坂尾様:経費精算・債務支払系のクラウドサービスについて、まずはインターネットで情報を調査・リストアップし、複数のベンダーに提案を依頼しました。その後、各社からいただいた提案書やデモ内容を比較検討していきました。
要件については、電子帳簿保存法への対応、柔軟なワークフロー設定、グループ会社管理のしやすさなど、約200項目にわたって細かく洗い出し、それぞれの項目に対する各社の回答を一覧化。要件の充足度をもとに、丁寧に比較を進めました。
実際に活用した要件整理一覧資料
その中でも、マネーフォワード クラウドは、画面上でグループ会社の切り替えが簡単に行える点が大きな評価ポイントとなりました。

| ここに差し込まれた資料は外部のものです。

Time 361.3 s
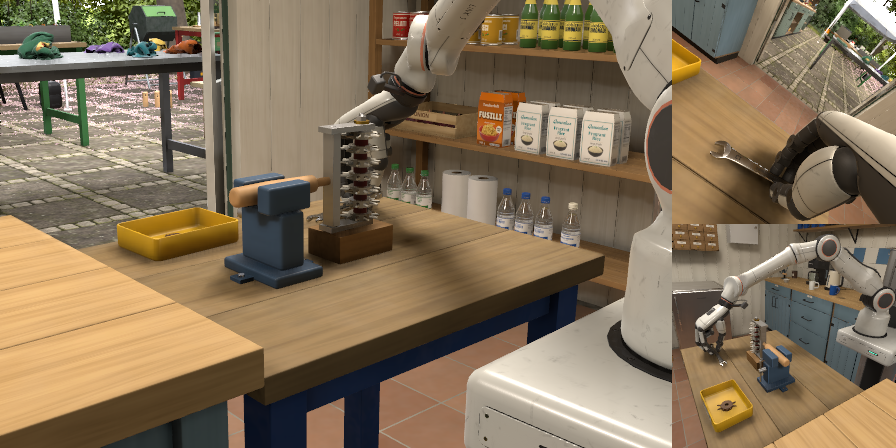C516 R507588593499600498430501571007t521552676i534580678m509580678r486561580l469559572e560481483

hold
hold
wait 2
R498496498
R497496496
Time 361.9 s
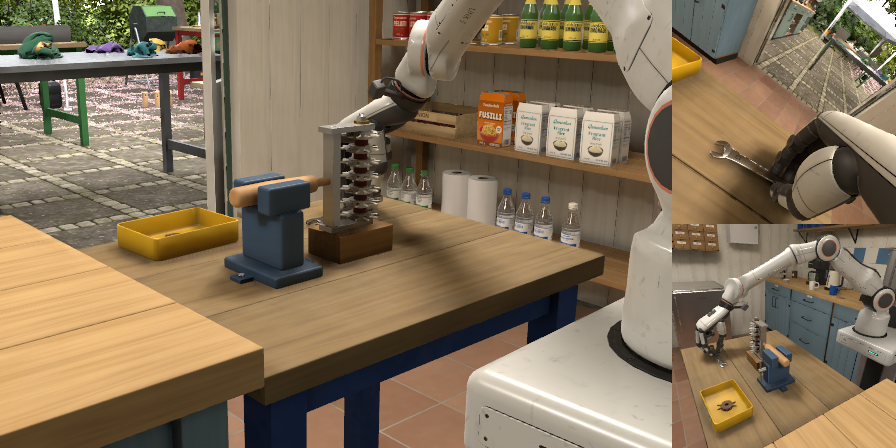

石橋様:私たちは社内でグループ会社の経理業務を代行している関係で、複数のグループ会社をまたいだ業務対応が前提となっていました。そのため、単にコスト面だけでなく、グループ間での処理がどれだけスムーズに行えるかという点を特に重視していました。
また、小売業という業種柄、社員のITリテラシーにはばらつきがあります。誰でも直感的に操作できるUIかどうかは、選定において非常に重要なポイントとなりました。
橋本様:現場から「今すぐこの申請を確認してほしい」といった連絡が入ることも多く、グループ会社の画面を切り替える際に、何度もログインし直さなければならない運用は、それだけで大きなストレスになります。そのため、事業者切り替えボタンをクリックするだけでログインの切り替えができる仕組みは、選定の決め手の一つとなりました。
事業者切り替えイメージ:グループ会社間の画面切り替えは事業者名をクリックするだけ
また、紙から初めてシステム化する現場も多かったため、できる限り現場の負担が少ない設計であることを重視していました。
検討にあたっては、3社のサービスを比較し、それぞれの特長や制約を細かく確認しながら選定を進めました。ログイン仕様など、日常運用における小さなストレスをいかに減らせるかも、重要なポイントだったと感じています。
グループ全体を一元管理できる柔軟性と、信頼できるサポート体制
――マネーフォワード クラウドを導入した決め手を教えていただけますか?
橋本様:グループ会社複数社を一元管理しやすい点が、大きな決め手となりました。
それ以外の点では、正直なところ、各社の要件適合度には大きな差がなかったと思います。だからこそ、コストとのバランスや、中長期的な柔軟性を重視しました。
例えば、グループ会社の増減にあわせて都度費用がかかる仕組みより、柔軟に対応できるシステムのほうが、長く使っていくうえで安心感があると考えました。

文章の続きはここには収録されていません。